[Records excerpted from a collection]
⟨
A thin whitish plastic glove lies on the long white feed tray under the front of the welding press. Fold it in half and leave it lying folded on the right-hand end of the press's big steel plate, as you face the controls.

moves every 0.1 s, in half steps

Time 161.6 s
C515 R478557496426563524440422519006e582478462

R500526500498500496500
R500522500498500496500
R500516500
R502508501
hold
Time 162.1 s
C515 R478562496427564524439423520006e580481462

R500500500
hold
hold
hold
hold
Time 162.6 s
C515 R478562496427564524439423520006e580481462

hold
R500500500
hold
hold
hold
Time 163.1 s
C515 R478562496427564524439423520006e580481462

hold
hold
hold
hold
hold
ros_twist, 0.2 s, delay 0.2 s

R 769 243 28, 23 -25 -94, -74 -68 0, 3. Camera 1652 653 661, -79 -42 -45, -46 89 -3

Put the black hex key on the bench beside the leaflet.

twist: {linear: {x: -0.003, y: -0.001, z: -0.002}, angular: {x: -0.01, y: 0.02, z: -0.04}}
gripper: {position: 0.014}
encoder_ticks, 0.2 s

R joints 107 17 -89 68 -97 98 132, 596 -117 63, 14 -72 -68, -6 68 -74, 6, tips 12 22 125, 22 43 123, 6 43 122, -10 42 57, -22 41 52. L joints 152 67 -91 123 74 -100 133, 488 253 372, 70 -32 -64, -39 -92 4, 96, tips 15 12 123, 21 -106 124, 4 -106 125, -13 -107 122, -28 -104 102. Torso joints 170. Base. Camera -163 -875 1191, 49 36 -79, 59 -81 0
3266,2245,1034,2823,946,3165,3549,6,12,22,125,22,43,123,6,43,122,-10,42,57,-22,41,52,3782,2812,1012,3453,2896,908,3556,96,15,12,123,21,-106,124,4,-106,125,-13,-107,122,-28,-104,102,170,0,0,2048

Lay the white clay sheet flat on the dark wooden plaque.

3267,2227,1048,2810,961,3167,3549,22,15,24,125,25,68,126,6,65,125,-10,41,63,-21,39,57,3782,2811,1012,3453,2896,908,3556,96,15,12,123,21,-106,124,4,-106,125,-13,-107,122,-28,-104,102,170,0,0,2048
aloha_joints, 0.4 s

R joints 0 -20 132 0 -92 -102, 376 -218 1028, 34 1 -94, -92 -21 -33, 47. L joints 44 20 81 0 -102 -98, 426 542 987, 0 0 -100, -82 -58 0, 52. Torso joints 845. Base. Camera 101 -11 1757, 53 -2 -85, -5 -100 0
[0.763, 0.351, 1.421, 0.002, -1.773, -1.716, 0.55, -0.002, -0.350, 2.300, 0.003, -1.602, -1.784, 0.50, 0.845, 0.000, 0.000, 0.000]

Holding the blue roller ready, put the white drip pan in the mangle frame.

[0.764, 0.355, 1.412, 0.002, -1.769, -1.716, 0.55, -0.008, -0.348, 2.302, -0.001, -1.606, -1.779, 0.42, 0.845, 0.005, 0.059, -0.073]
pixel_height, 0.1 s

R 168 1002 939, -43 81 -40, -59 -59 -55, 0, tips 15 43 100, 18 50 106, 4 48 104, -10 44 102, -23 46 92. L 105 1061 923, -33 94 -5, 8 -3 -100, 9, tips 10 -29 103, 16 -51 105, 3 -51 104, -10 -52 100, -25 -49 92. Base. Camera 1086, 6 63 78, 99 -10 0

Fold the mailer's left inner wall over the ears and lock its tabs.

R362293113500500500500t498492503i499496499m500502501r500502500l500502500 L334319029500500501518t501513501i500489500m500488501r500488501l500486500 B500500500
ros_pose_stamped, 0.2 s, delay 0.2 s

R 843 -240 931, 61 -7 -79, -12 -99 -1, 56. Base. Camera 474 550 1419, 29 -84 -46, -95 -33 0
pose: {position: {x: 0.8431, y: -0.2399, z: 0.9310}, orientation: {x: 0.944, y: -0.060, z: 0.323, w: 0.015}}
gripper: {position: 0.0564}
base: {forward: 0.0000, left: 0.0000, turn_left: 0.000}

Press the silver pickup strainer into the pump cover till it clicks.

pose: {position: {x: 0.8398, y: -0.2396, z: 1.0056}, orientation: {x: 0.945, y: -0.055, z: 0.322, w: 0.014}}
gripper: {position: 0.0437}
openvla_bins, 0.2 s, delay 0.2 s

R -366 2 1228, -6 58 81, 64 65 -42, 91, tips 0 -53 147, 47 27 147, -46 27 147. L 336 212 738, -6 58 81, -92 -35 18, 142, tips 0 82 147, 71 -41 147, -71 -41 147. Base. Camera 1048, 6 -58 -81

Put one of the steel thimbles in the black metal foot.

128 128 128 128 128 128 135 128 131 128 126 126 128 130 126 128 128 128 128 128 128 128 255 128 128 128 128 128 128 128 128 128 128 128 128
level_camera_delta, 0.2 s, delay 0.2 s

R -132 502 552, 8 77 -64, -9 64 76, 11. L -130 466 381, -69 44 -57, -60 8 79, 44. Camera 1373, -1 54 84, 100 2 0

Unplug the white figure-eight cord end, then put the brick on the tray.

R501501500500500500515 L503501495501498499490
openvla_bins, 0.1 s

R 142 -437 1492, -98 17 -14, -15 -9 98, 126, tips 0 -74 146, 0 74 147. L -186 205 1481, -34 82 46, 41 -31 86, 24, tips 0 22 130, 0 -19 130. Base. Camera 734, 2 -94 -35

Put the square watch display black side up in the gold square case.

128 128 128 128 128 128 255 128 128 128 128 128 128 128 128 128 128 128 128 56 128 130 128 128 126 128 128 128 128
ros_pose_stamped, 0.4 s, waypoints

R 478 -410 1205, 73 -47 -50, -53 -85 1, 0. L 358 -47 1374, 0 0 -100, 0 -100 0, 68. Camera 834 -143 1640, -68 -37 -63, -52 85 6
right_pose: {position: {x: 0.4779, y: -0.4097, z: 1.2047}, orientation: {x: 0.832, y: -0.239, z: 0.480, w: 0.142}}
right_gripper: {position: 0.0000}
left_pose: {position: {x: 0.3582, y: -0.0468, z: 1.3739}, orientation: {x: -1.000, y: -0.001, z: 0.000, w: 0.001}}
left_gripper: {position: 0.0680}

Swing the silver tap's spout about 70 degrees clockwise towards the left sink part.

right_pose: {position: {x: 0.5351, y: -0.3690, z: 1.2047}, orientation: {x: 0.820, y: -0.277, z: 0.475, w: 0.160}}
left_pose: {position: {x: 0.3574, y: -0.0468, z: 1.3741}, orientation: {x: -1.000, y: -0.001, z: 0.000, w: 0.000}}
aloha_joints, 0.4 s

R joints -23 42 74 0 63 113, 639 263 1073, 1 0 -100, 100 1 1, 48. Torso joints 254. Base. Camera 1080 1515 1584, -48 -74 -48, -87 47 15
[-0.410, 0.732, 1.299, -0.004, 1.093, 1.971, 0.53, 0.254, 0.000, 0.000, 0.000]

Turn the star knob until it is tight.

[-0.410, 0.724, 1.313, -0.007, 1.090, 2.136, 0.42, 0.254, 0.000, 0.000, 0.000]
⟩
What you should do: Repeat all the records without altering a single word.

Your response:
A thin whitish plastic glove lies on the long white feed tray under the front of the welding press. Fold it in half and leave it lying folded on the right-hand end of the press's big steel plate, as you face the controls.

moves every 0.1 s, in half steps

Time 161.6 s
C515 R478557496426563524440422519006e582478462

R500526500498500496500
R500522500498500496500
R500516500
R502508501
hold
Time 162.1 s
C515 R478562496427564524439423520006e580481462

R500500500
hold
hold
hold
hold
Time 162.6 s
C515 R478562496427564524439423520006e580481462

hold
R500500500
hold
hold
hold
Time 163.1 s
C515 R478562496427564524439423520006e580481462

hold
hold
hold
hold
hold
ros_twist, 0.2 s, delay 0.2 s

R 769 243 28, 23 -25 -94, -74 -68 0, 3. Camera 1652 653 661, -79 -42 -45, -46 89 -3

Put the black hex key on the bench beside the leaflet.

twist: {linear: {x: -0.003, y: -0.001, z: -0.002}, angular: {x: -0.01, y: 0.02, z: -0.04}}
gripper: {position: 0.014}
encoder_ticks, 0.2 s

R joints 107 17 -89 68 -97 98 132, 596 -117 63, 14 -72 -68, -6 68 -74, 6, tips 12 22 125, 22 43 123, 6 43 122, -10 42 57, -22 41 52. L joints 152 67 -91 123 74 -100 133, 488 253 372, 70 -32 -64, -39 -92 4, 96, tips 15 12 123, 21 -106 124, 4 -106 125, -13 -107 122, -28 -104 102. Torso joints 170. Base. Camera -163 -875 1191, 49 36 -79, 59 -81 0
3266,2245,1034,2823,946,3165,3549,6,12,22,125,22,43,123,6,43,122,-10,42,57,-22,41,52,3782,2812,1012,3453,2896,908,3556,96,15,12,123,21,-106,124,4,-106,125,-13,-107,122,-28,-104,102,170,0,0,2048

Lay the white clay sheet flat on the dark wooden plaque.

3267,2227,1048,2810,961,3167,3549,22,15,24,125,25,68,126,6,65,125,-10,41,63,-21,39,57,3782,2811,1012,3453,2896,908,3556,96,15,12,123,21,-106,124,4,-106,125,-13,-107,122,-28,-104,102,170,0,0,2048
aloha_joints, 0.4 s

R joints 0 -20 132 0 -92 -102, 376 -218 1028, 34 1 -94, -92 -21 -33, 47. L joints 44 20 81 0 -102 -98, 426 542 987, 0 0 -100, -82 -58 0, 52. Torso joints 845. Base. Camera 101 -11 1757, 53 -2 -85, -5 -100 0
[0.763, 0.351, 1.421, 0.002, -1.773, -1.716, 0.55, -0.002, -0.350, 2.300, 0.003, -1.602, -1.784, 0.50, 0.845, 0.000, 0.000, 0.000]

Holding the blue roller ready, put the white drip pan in the mangle frame.

[0.764, 0.355, 1.412, 0.002, -1.769, -1.716, 0.55, -0.008, -0.348, 2.302, -0.001, -1.606, -1.779, 0.42, 0.845, 0.005, 0.059, -0.073]
pixel_height, 0.1 s

R 168 1002 939, -43 81 -40, -59 -59 -55, 0, tips 15 43 100, 18 50 106, 4 48 104, -10 44 102, -23 46 92. L 105 1061 923, -33 94 -5, 8 -3 -100, 9, tips 10 -29 103, 16 -51 105, 3 -51 104, -10 -52 100, -25 -49 92. Base. Camera 1086, 6 63 78, 99 -10 0

Fold the mailer's left inner wall over the ears and lock its tabs.

R362293113500500500500t498492503i499496499m500502501r500502500l500502500 L334319029500500501518t501513501i500489500m500488501r500488501l500486500 B500500500
ros_pose_stamped, 0.2 s, delay 0.2 s

R 843 -240 931, 61 -7 -79, -12 -99 -1, 56. Base. Camera 474 550 1419, 29 -84 -46, -95 -33 0
pose: {position: {x: 0.8431, y: -0.2399, z: 0.9310}, orientation: {x: 0.944, y: -0.060, z: 0.323, w: 0.015}}
gripper: {position: 0.0564}
base: {forward: 0.0000, left: 0.0000, turn_left: 0.000}

Press the silver pickup strainer into the pump cover till it clicks.

pose: {position: {x: 0.8398, y: -0.2396, z: 1.0056}, orientation: {x: 0.945, y: -0.055, z: 0.322, w: 0.014}}
gripper: {position: 0.0437}
openvla_bins, 0.2 s, delay 0.2 s

R -366 2 1228, -6 58 81, 64 65 -42, 91, tips 0 -53 147, 47 27 147, -46 27 147. L 336 212 738, -6 58 81, -92 -35 18, 142, tips 0 82 147, 71 -41 147, -71 -41 147. Base. Camera 1048, 6 -58 -81

Put one of the steel thimbles in the black metal foot.

128 128 128 128 128 128 135 128 131 128 126 126 128 130 126 128 128 128 128 128 128 128 255 128 128 128 128 128 128 128 128 128 128 128 128
level_camera_delta, 0.2 s, delay 0.2 s

R -132 502 552, 8 77 -64, -9 64 76, 11. L -130 466 381, -69 44 -57, -60 8 79, 44. Camera 1373, -1 54 84, 100 2 0

Unplug the white figure-eight cord end, then put the brick on the tray.

R501501500500500500515 L503501495501498499490
openvla_bins, 0.1 s

R 142 -437 1492, -98 17 -14, -15 -9 98, 126, tips 0 -74 146, 0 74 147. L -186 205 1481, -34 82 46, 41 -31 86, 24, tips 0 22 130, 0 -19 130. Base. Camera 734, 2 -94 -35

Put the square watch display black side up in the gold square case.

128 128 128 128 128 128 255 128 128 128 128 128 128 128 128 128 128 128 128 56 128 130 128 128 126 128 128 128 128
ros_pose_stamped, 0.4 s, waypoints

R 478 -410 1205, 73 -47 -50, -53 -85 1, 0. L 358 -47 1374, 0 0 -100, 0 -100 0, 68. Camera 834 -143 1640, -68 -37 -63, -52 85 6
right_pose: {position: {x: 0.4779, y: -0.4097, z: 1.2047}, orientation: {x: 0.832, y: -0.239, z: 0.480, w: 0.142}}
right_gripper: {position: 0.0000}
left_pose: {position: {x: 0.3582, y: -0.0468, z: 1.3739}, orientation: {x: -1.000, y: -0.001, z: 0.000, w: 0.001}}
left_gripper: {position: 0.0680}

Swing the silver tap's spout about 70 degrees clockwise towards the left sink part.

right_pose: {position: {x: 0.5351, y: -0.3690, z: 1.2047}, orientation: {x: 0.820, y: -0.277, z: 0.475, w: 0.160}}
left_pose: {position: {x: 0.3574, y: -0.0468, z: 1.3741}, orientation: {x: -1.000, y: -0.001, z: 0.000, w: 0.000}}
aloha_joints, 0.4 s

R joints -23 42 74 0 63 113, 639 263 1073, 1 0 -100, 100 1 1, 48. Torso joints 254. Base. Camera 1080 1515 1584, -48 -74 -48, -87 47 15
[-0.410, 0.732, 1.299, -0.004, 1.093, 1.971, 0.53, 0.254, 0.000, 0.000, 0.000]

Turn the star knob until it is tight.

[-0.410, 0.724, 1.313, -0.007, 1.090, 2.136, 0.42, 0.254, 0.000, 0.000, 0.000]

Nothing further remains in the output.